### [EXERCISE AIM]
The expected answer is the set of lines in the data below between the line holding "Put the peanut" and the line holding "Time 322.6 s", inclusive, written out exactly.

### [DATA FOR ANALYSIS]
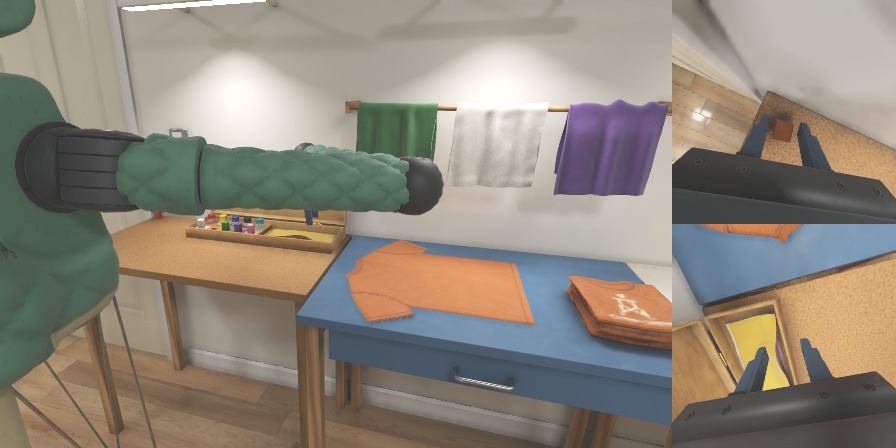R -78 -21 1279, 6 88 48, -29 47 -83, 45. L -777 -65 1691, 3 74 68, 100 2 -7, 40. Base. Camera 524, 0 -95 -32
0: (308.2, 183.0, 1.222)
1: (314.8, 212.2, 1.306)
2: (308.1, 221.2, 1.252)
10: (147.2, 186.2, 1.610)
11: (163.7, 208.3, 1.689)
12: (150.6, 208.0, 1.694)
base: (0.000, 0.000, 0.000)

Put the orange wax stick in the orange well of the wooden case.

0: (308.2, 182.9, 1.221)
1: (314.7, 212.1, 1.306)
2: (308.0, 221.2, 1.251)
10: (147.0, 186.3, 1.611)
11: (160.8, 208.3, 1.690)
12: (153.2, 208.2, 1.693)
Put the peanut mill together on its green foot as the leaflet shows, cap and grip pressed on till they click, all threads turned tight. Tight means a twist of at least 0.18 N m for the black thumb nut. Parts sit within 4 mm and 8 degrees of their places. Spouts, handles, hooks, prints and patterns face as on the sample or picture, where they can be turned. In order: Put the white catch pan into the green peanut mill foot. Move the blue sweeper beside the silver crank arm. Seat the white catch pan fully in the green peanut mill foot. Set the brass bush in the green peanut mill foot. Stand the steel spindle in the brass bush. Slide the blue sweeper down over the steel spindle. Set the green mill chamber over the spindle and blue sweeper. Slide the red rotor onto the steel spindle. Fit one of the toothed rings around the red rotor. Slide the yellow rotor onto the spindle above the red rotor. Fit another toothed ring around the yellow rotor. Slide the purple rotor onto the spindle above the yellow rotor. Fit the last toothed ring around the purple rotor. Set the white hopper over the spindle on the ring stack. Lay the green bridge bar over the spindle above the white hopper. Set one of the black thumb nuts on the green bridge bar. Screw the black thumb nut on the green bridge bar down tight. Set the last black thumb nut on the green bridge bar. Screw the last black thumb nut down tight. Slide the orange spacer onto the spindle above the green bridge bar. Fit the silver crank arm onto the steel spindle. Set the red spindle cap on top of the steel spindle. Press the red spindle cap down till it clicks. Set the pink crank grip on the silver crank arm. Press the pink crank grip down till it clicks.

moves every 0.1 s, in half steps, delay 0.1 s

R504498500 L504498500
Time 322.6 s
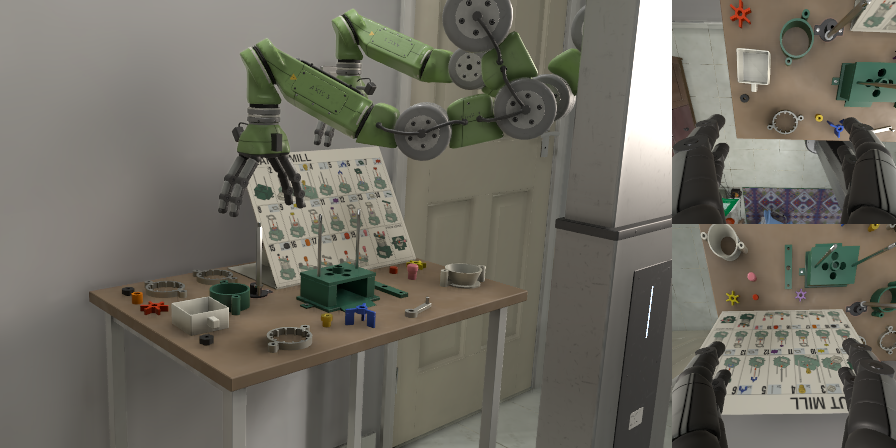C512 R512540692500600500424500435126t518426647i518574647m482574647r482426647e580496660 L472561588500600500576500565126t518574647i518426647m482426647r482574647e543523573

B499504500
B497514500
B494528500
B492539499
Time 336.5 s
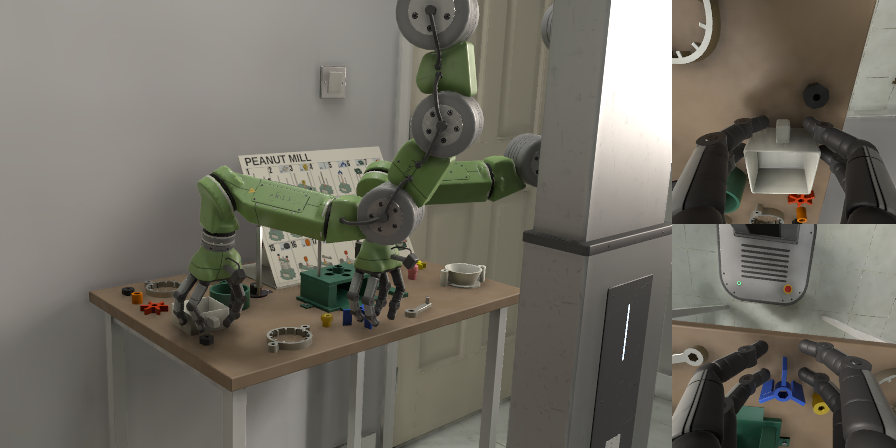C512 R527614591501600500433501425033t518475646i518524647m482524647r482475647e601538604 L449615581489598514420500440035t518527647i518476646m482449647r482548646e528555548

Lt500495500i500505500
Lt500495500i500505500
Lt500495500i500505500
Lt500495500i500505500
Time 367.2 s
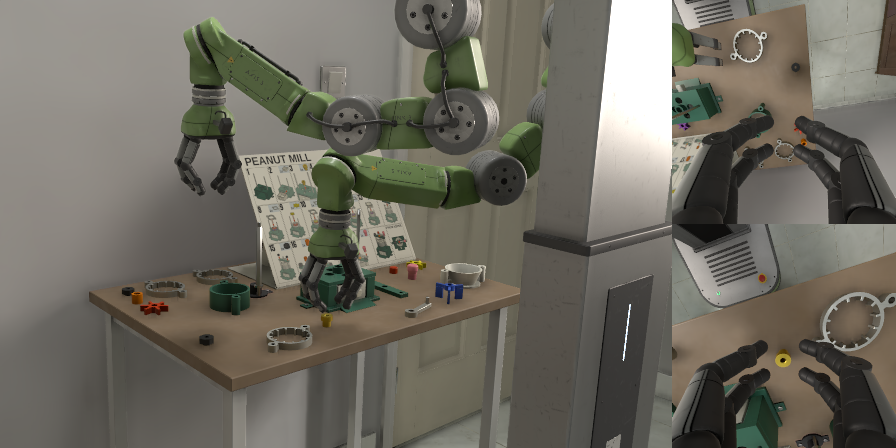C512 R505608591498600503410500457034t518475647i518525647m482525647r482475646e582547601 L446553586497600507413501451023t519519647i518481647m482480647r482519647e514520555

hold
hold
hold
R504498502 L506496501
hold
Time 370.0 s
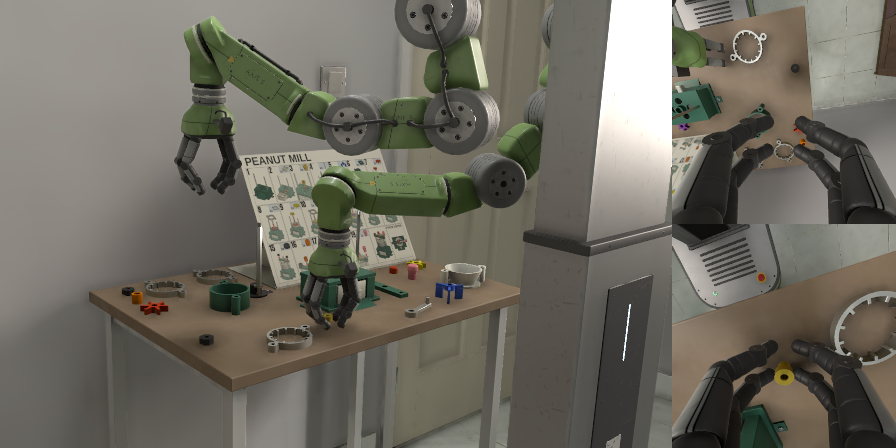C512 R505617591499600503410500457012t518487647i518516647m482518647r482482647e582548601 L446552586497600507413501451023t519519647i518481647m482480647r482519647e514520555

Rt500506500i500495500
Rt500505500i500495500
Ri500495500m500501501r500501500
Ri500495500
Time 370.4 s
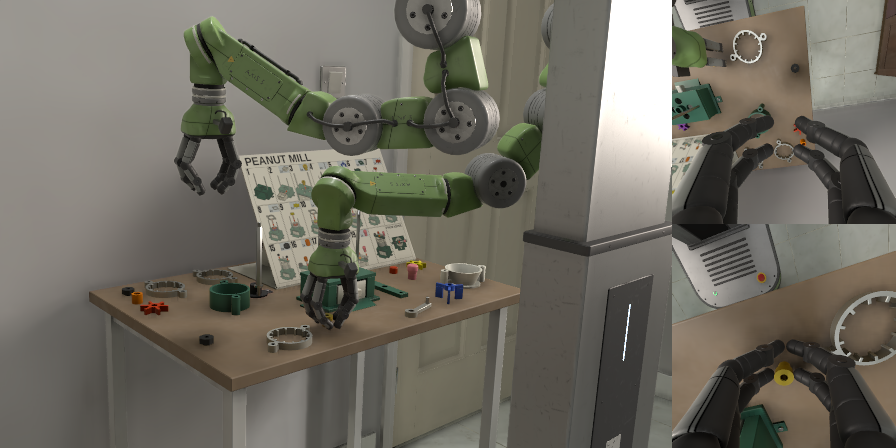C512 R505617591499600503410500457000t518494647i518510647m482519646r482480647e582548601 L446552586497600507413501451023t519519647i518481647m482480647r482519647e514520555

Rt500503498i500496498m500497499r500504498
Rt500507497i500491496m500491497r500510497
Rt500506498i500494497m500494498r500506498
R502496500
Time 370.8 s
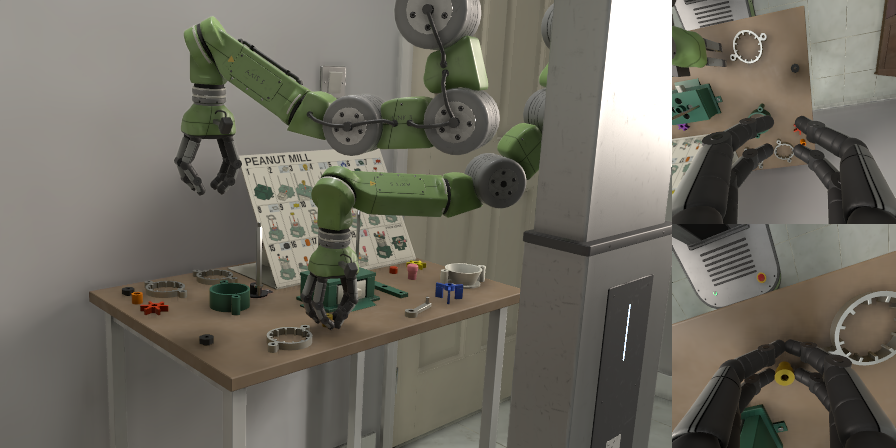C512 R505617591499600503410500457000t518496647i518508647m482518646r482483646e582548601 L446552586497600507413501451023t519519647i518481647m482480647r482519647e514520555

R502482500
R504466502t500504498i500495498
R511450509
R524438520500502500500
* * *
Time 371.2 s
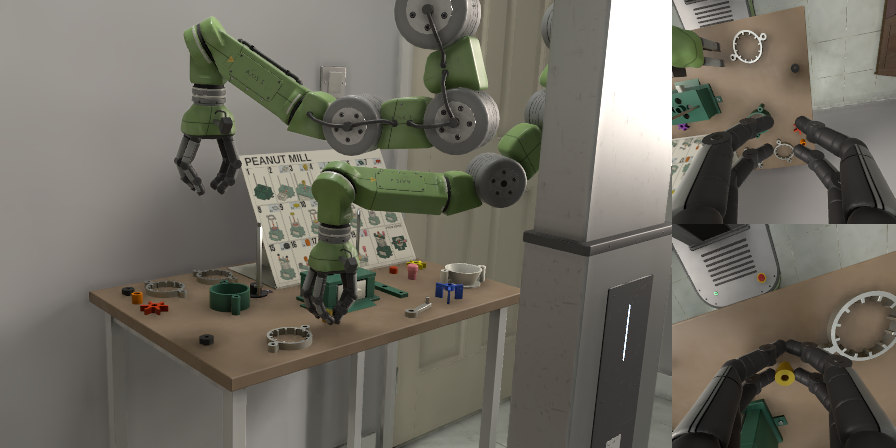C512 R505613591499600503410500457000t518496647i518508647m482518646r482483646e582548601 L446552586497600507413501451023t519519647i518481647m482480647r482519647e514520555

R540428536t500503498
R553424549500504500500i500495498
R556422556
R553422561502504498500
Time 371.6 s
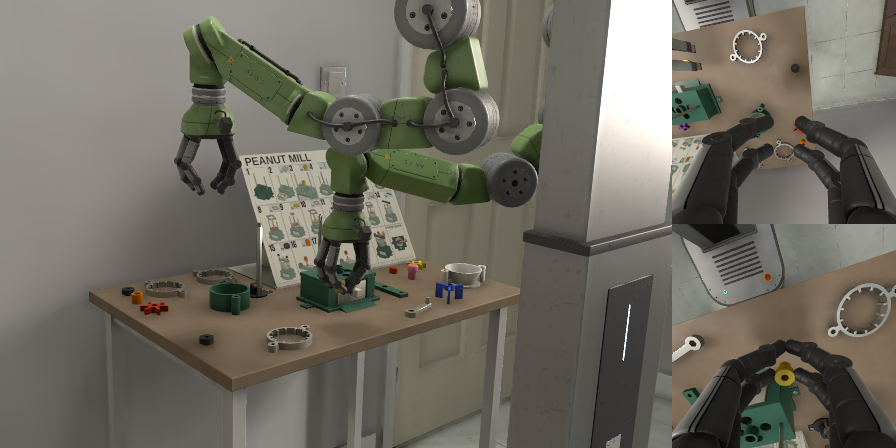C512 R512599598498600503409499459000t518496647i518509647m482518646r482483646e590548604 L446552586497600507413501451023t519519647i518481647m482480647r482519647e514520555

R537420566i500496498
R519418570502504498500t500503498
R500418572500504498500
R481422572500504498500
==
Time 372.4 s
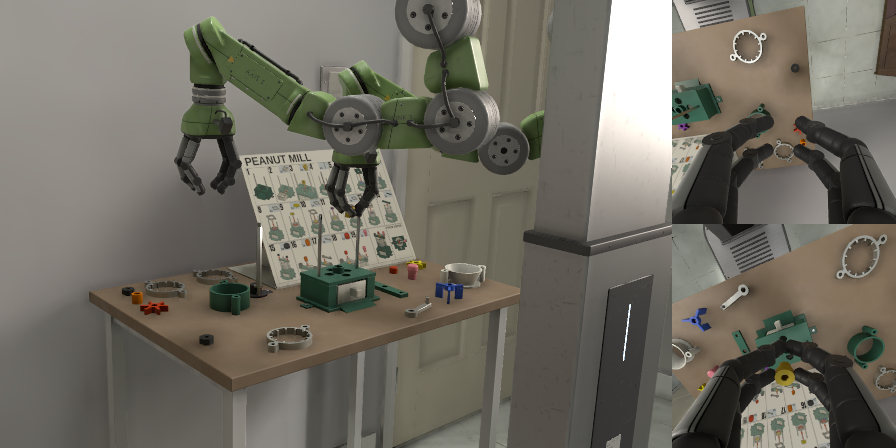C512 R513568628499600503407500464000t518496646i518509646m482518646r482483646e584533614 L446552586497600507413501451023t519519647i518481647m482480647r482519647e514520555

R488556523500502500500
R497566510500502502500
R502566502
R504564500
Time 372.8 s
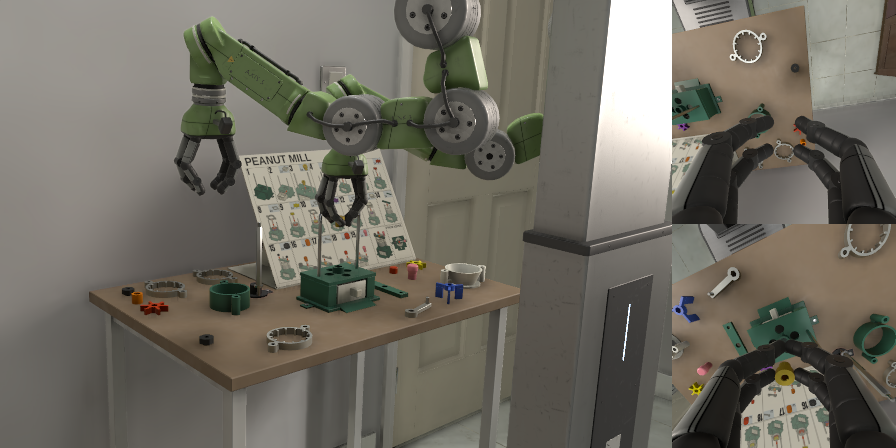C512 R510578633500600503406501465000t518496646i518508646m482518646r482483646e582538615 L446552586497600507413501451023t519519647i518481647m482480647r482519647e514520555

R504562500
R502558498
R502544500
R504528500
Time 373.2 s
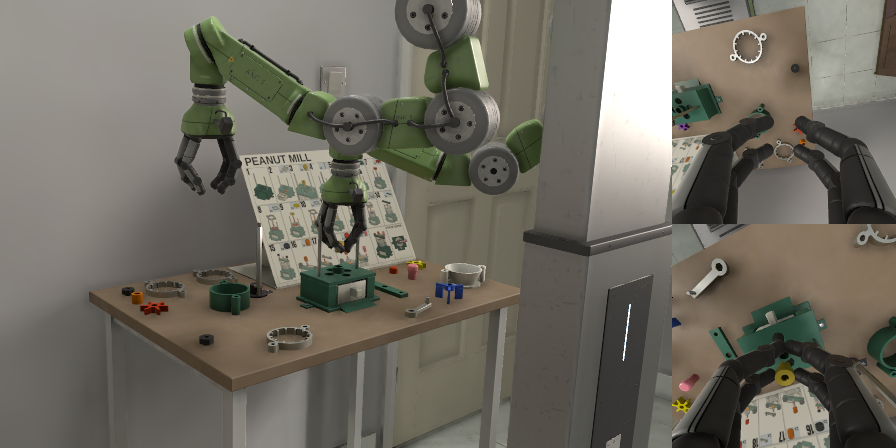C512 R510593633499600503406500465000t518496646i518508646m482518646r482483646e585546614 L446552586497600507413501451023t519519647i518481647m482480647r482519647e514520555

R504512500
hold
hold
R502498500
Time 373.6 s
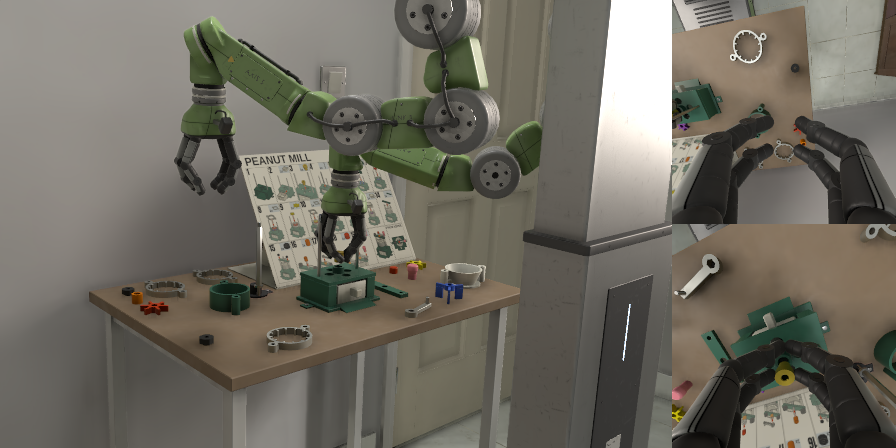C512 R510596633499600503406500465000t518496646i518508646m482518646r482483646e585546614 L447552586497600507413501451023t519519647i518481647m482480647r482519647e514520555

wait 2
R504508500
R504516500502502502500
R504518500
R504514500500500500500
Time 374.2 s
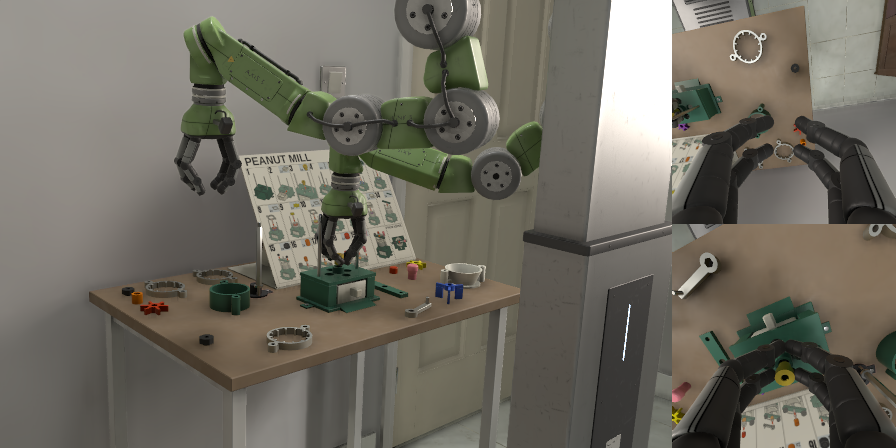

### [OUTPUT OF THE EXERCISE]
Put the peanut mill together on its green foot as the leaflet shows, cap and grip pressed on till they click, all threads turned tight. Tight means a twist of at least 0.18 N m for the black thumb nut. Parts sit within 4 mm and 8 degrees of their places. Spouts, handles, hooks, prints and patterns face as on the sample or picture, where they can be turned. In order: Put the white catch pan into the green peanut mill foot. Move the blue sweeper beside the silver crank arm. Seat the white catch pan fully in the green peanut mill foot. Set the brass bush in the green peanut mill foot. Stand the steel spindle in the brass bush. Slide the blue sweeper down over the steel spindle. Set the green mill chamber over the spindle and blue sweeper. Slide the red rotor onto the steel spindle. Fit one of the toothed rings around the red rotor. Slide the yellow rotor onto the spindle above the red rotor. Fit another toothed ring around the yellow rotor. Slide the purple rotor onto the spindle above the yellow rotor. Fit the last toothed ring around the purple rotor. Set the white hopper over the spindle on the ring stack. Lay the green bridge bar over the spindle above the white hopper. Set one of the black thumb nuts on the green bridge bar. Screw the black thumb nut on the green bridge bar down tight. Set the last black thumb nut on the green bridge bar. Screw the last black thumb nut down tight. Slide the orange spacer onto the spindle above the green bridge bar. Fit the silver crank arm onto the steel spindle. Set the red spindle cap on top of the steel spindle. Press the red spindle cap down till it clicks. Set the pink crank grip on the silver crank arm. Press the pink crank grip down till it clicks.

moves every 0.1 s, in half steps, delay 0.1 s

R504498500 L504498500
Time 322.6 s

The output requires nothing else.